Well, we're totally doing this and it's working quite alright if you ask me.

"We" have been battling giants and absolute war machines for decades and...we're still here, right? Open source software is running 90% of servers, and driving the innovation faster than ever. It's supporting their shitty techbros empires and letting them live their wicked dreams just because the anarco-communist principles put freedom as the centermost value of all of this. Isn't it?

All the while, aren't we totally enjoying our small web world already? As many of us have pointed in the comments? We won't cure tiktok adrelin addicted kids by inviting them into a webring. And I don't think I even want them in before they're cured anyway. Prohibiting greedy capitalist from poisoning our children isn't our technological endeavour. We fight back, protect ourselves, and prepare the world after. But it's a bigger problem than the fediverse, isn't it?

Anyway, I propose we selfhost a lot of good stuff and get kids addicted to robbing giants, waddaya think? Yar

[–] cecilkorik@lemmy.ca 6 points 17 hours ago* (last edited 17 hours ago) (3 children)

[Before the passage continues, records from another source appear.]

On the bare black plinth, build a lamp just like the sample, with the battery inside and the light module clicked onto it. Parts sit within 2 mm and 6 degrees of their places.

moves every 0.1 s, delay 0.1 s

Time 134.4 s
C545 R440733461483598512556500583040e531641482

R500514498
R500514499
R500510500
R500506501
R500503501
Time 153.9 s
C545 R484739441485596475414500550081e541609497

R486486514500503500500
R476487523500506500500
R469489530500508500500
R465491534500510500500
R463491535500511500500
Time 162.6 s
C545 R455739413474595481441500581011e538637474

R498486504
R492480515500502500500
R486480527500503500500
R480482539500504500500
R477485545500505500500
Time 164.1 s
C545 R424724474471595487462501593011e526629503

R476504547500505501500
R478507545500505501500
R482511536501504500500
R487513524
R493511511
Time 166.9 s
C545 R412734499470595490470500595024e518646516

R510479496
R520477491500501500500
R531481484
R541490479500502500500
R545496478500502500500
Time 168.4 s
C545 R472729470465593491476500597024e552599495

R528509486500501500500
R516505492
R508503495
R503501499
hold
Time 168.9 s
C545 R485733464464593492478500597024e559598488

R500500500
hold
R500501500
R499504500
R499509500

Honestly the hardest part of doing this seems to be settling on what we're going to call it. Ironically, it is difficult to search for and discover sites following this philosophy precisely because they are so decentralized and independent and nobody's even using any common terminology for it. I've heard variations of this called Web 1.0, Small Web, Indie Web, Nostalgia Web, Old Web, Retro Web, Analog Web, Free Web, Libre Web, and dozens more terms even more vague and difficult to remember off the top of my head. "Small Web" seems to have the most traction from what I can tell but discovery remains such a hard problem to solve, especially without falling into the same traps that led us here.

[–] WoodScientist@sh.itjust.works 7 points 17 hours ago (2 children)

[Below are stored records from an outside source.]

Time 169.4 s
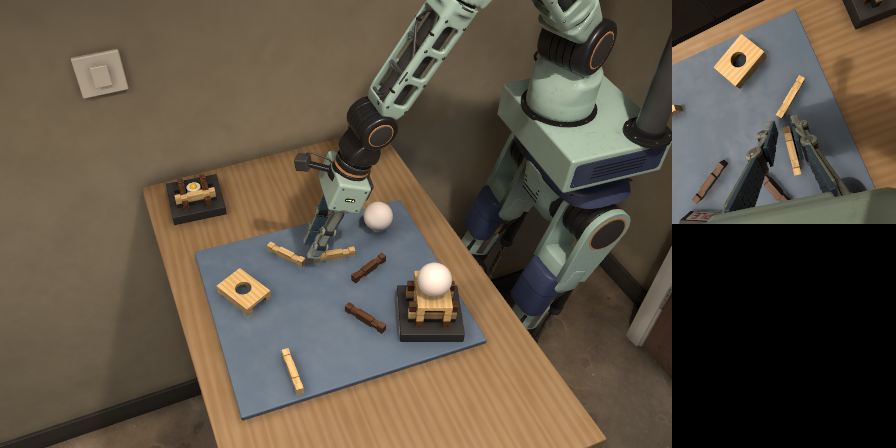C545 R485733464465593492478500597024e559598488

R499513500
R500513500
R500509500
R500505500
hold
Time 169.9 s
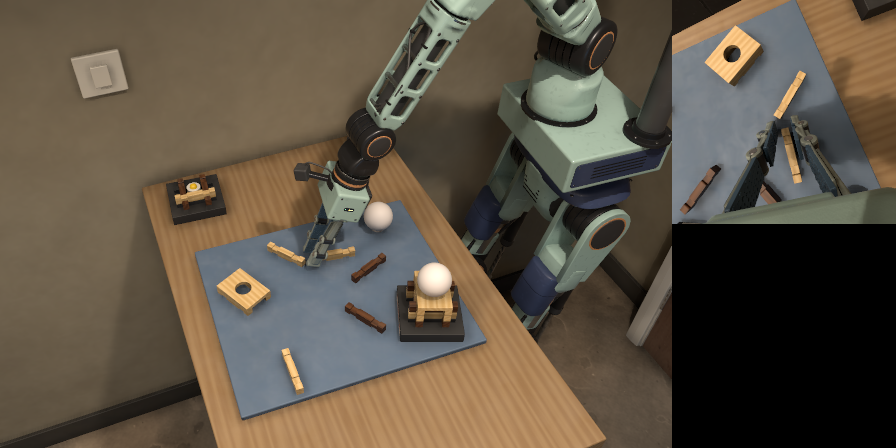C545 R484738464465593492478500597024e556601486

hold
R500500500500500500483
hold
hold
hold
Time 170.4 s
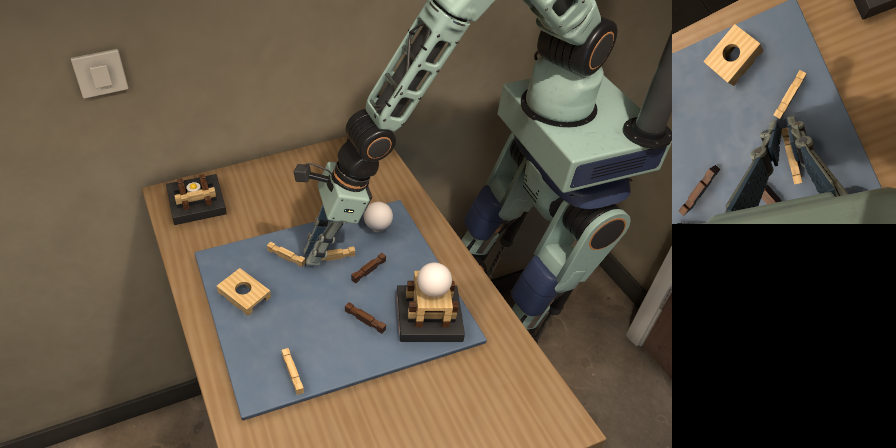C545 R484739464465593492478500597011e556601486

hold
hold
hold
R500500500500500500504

To me, the hardest part seems to be - how do you keep your small web from being infected by AI slop? Currently the slop spammers aren't focusing on these small web rings and web 1.0 communities. But if they did start to become popular, the AI slop would inevitably follow.

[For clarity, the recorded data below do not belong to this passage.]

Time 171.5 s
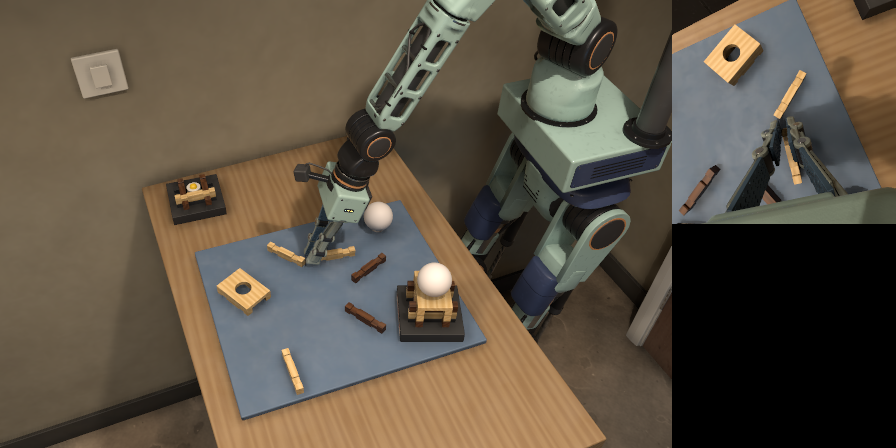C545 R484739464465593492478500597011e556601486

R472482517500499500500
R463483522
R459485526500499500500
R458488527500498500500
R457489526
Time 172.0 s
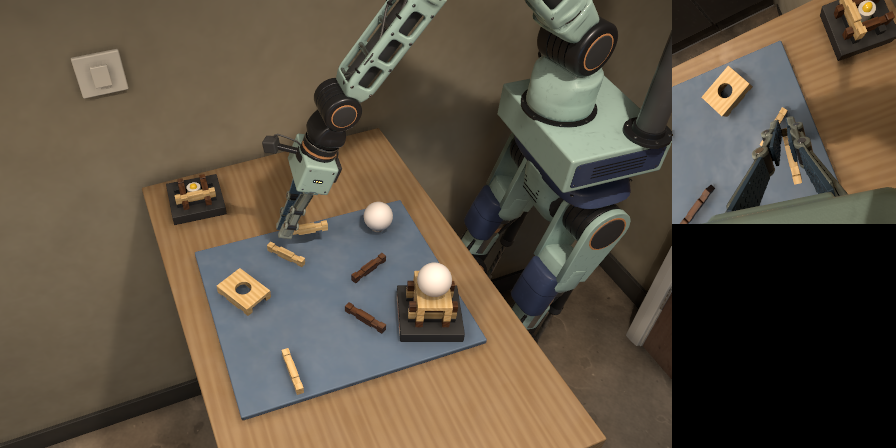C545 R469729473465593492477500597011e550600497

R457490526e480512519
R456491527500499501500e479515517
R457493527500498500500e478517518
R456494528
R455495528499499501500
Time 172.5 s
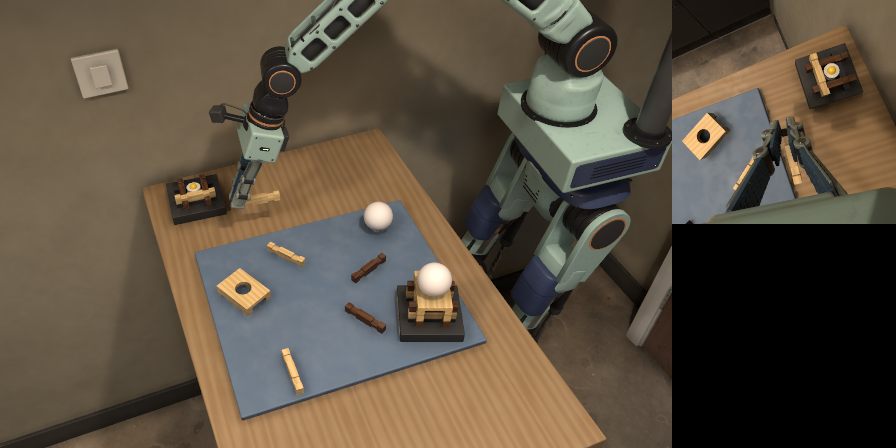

Perhaps such sites need to run on a 100% no-advertising model. Individual hobby sites or those supported by subscriptions and donations only. That would cut out most of the vast, vast majority of the slop. AI slop currently can't produce content that people are actually willing to pay to subscribe to. If sloppers can't bring in revenue via ad impressions, they won't have any incentive to create slop AI 1.0 sites.

[–] cecilkorik@lemmy.ca 4 points 16 hours ago

Honestly escaping AI slop may be the hardest part of any situations (nevermind just the small web) soon if this anti-human distributed-denial-of-service attack on our awareness continues the way it's going. There will always be spammers with little to lose and more to gain, even if it's not financial gain they're after there can be benefits to simply increasing the level of noise in an environment, whether it's to hide something else they're doing or to weaken opposition to some goal.

[–] tarknassus@lemmy.world 3 points 17 hours ago

The bots and scrapers are most definitely going after anything and everything - I’ve got about 10+ bots trying to scrape my site every day according to my logs. Quite honestly it shocked me considering I do zero SEO and it’s mostly random shit on my site.

There’s stuff being developed - ai robots blocklists, ai tar pits, poisoning the images and other media.

It’s a pita to implement a lot of this however, just for a small personal site.

[–] Catoblepas@lemmy.blahaj.zone 3 points 17 hours ago

I imagine a solution could be the same one from Web 1.0: webrings. Find one site on one and you’ve found a lot more interesting, curated ones as well.

[–] SendMePhotos@lemmy.world 1 points 16 hours ago

Genesis web

[–] sirico@feddit.uk 1 points 14 hours ago

It's called gopher and you don't used

[–] FinchHaven@sfba.social 2 points 17 hours ago (2 children)

@macstainless

[waves hand]

Call on me!! Call on me!!

Why not just make it 1998 and bring back Web Rings?

Problem solved

[–] macstainless@discuss.tchncs.de 7 points 17 hours ago

Web Rings were freaking awesome. I've recently discovered the Small Web tool from Kagi and it's basically a modern version of a web ring. It's pretty slick. www.kagi.com/smallweb if you're interested.